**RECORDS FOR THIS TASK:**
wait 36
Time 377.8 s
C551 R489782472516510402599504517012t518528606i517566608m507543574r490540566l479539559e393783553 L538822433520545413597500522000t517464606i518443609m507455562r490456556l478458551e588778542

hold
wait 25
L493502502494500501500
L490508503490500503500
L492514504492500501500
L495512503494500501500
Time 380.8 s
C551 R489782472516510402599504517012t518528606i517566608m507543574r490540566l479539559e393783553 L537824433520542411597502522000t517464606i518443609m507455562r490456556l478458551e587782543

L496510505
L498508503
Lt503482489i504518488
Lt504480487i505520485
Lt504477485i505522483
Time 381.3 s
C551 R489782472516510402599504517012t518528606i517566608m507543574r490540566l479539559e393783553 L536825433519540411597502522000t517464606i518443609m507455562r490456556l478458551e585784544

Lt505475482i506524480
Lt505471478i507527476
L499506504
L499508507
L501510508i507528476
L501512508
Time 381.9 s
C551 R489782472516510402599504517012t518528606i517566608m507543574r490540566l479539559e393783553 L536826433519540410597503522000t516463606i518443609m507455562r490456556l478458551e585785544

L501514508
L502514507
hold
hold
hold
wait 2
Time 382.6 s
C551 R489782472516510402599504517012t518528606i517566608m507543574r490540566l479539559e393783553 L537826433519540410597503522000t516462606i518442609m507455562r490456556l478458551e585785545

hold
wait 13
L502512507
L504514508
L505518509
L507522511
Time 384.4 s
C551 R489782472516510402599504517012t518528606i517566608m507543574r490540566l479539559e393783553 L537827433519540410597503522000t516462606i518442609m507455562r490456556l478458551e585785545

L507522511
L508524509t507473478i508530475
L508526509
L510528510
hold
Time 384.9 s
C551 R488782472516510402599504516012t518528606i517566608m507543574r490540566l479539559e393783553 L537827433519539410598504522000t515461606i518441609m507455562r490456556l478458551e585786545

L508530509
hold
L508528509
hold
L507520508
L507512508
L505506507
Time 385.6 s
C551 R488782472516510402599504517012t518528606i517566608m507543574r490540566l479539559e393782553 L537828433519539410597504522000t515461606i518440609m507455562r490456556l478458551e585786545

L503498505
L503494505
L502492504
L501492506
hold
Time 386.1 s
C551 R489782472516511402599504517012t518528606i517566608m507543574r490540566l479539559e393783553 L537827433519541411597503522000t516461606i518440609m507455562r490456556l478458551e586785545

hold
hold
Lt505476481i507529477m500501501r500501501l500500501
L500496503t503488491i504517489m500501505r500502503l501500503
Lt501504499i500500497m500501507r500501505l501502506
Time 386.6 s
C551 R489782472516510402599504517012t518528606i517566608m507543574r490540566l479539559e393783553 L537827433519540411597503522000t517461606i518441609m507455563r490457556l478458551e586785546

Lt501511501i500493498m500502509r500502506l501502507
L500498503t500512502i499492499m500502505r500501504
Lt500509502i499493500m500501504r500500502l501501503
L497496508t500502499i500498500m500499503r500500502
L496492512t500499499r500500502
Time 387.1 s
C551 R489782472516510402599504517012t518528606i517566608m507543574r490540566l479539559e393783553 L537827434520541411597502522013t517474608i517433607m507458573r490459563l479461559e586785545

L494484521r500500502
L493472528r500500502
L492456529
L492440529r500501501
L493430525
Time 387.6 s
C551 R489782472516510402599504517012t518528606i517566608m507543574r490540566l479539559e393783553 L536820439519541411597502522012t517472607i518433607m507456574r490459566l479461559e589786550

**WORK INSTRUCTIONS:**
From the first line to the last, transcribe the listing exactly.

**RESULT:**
wait 36
Time 377.8 s
C551 R489782472516510402599504517012t518528606i517566608m507543574r490540566l479539559e393783553 L538822433520545413597500522000t517464606i518443609m507455562r490456556l478458551e588778542

hold
wait 25
L493502502494500501500
L490508503490500503500
L492514504492500501500
L495512503494500501500
Time 380.8 s
C551 R489782472516510402599504517012t518528606i517566608m507543574r490540566l479539559e393783553 L537824433520542411597502522000t517464606i518443609m507455562r490456556l478458551e587782543

L496510505
L498508503
Lt503482489i504518488
Lt504480487i505520485
Lt504477485i505522483
Time 381.3 s
C551 R489782472516510402599504517012t518528606i517566608m507543574r490540566l479539559e393783553 L536825433519540411597502522000t517464606i518443609m507455562r490456556l478458551e585784544

Lt505475482i506524480
Lt505471478i507527476
L499506504
L499508507
L501510508i507528476
L501512508
Time 381.9 s
C551 R489782472516510402599504517012t518528606i517566608m507543574r490540566l479539559e393783553 L536826433519540410597503522000t516463606i518443609m507455562r490456556l478458551e585785544

L501514508
L502514507
hold
hold
hold
wait 2
Time 382.6 s
C551 R489782472516510402599504517012t518528606i517566608m507543574r490540566l479539559e393783553 L537826433519540410597503522000t516462606i518442609m507455562r490456556l478458551e585785545

hold
wait 13
L502512507
L504514508
L505518509
L507522511
Time 384.4 s
C551 R489782472516510402599504517012t518528606i517566608m507543574r490540566l479539559e393783553 L537827433519540410597503522000t516462606i518442609m507455562r490456556l478458551e585785545

L507522511
L508524509t507473478i508530475
L508526509
L510528510
hold
Time 384.9 s
C551 R488782472516510402599504516012t518528606i517566608m507543574r490540566l479539559e393783553 L537827433519539410598504522000t515461606i518441609m507455562r490456556l478458551e585786545

L508530509
hold
L508528509
hold
L507520508
L507512508
L505506507
Time 385.6 s
C551 R488782472516510402599504517012t518528606i517566608m507543574r490540566l479539559e393782553 L537828433519539410597504522000t515461606i518440609m507455562r490456556l478458551e585786545

L503498505
L503494505
L502492504
L501492506
hold
Time 386.1 s
C551 R489782472516511402599504517012t518528606i517566608m507543574r490540566l479539559e393783553 L537827433519541411597503522000t516461606i518440609m507455562r490456556l478458551e586785545

hold
hold
Lt505476481i507529477m500501501r500501501l500500501
L500496503t503488491i504517489m500501505r500502503l501500503
Lt501504499i500500497m500501507r500501505l501502506
Time 386.6 s
C551 R489782472516510402599504517012t518528606i517566608m507543574r490540566l479539559e393783553 L537827433519540411597503522000t517461606i518441609m507455563r490457556l478458551e586785546

Lt501511501i500493498m500502509r500502506l501502507
L500498503t500512502i499492499m500502505r500501504
Lt500509502i499493500m500501504r500500502l501501503
L497496508t500502499i500498500m500499503r500500502
L496492512t500499499r500500502
Time 387.1 s
C551 R489782472516510402599504517012t518528606i517566608m507543574r490540566l479539559e393783553 L537827434520541411597502522013t517474608i517433607m507458573r490459563l479461559e586785545

L494484521r500500502
L493472528r500500502
L492456529
L492440529r500501501
L493430525
Time 387.6 s
C551 R489782472516510402599504517012t518528606i517566608m507543574r490540566l479539559e393783553 L536820439519541411597502522012t517472607i518433607m507456574r490459566l479461559e589786550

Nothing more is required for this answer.